A woman from the Sensory Impairment service came to see us; just as I’d suspected, she’s one of three part time workers covering the whole of the city for every aspect of hearing or sight loss. She says it used to be a team of sixteen.
I’d already identified them as the people we needed to talk to but couldn’t get through on the phone. The housing officer told me he’d made a direct referral, but he blinking well hadn’t as she had never heard of him or had had any such thing, it was my persistent phone calls, culminating in an out of hours wail to Adult Social Care, that did the job.

But she finally came, and immediately sussed out the problem and within half an hour has ordered a hearing loop system for Nick’s room so that he can have his TV and radio as loud as he likes with his hearing aids as headphones and no bother to the neighbours. Geeenee-yuss.

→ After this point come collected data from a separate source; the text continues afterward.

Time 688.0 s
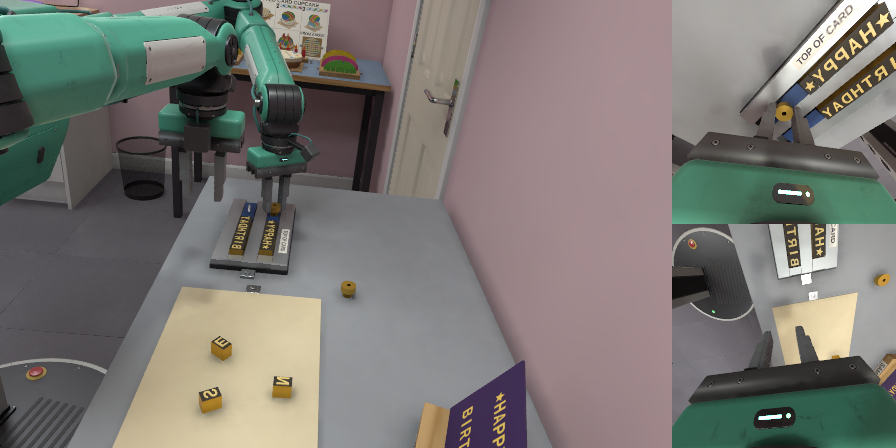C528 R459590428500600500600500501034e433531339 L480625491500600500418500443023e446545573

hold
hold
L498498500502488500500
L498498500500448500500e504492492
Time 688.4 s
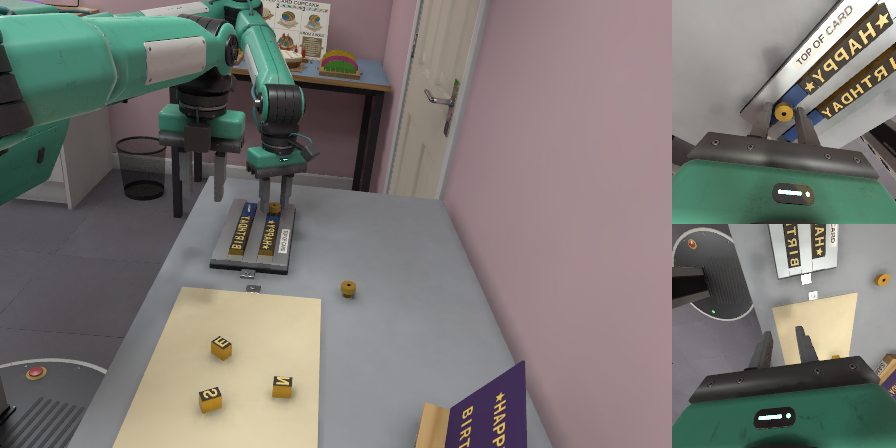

It’ll take a couple of weeks, maybe three, but she estimates it will be with him by the end of the month. You can’t imagine the relief. I’m going to tell the man upstairs the good news and ask him to hold his nerve just a wee bit longer, and cross all my bits for a bit of a lull in the turf wars.

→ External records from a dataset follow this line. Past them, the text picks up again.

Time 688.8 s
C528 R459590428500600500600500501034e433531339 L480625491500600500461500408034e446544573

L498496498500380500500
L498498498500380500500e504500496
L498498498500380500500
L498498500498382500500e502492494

And today we’re getting Nick’s new electric wheelchair delivered, all courtesy of our wonderful NHS and the Red Cross. He won’t be able to use the controls himself, it’s the kind that someone else has to operate because his movements are too erratic. But it will make life a lot easier, I think, and give Nick a bit of gravitas; we’ve been joking that he looks like some kind of veteran in his current one, on loan from the Red Cross and with their giant logo on the back as if he’s just been air-lifted from some hideous war zone. Though what am I saying – every day with Huntington’s is a hideous war zone, neighbour problems or no.

The new chair has got a power pack and everything and as Simon says, will make it a whole lot easier to push Nick uphill to the pub. 
So it's been a positive week so far, and Nick always did love a gadget. Just like that stupid song by 2unlimited, I feel like singing, There’s no limits!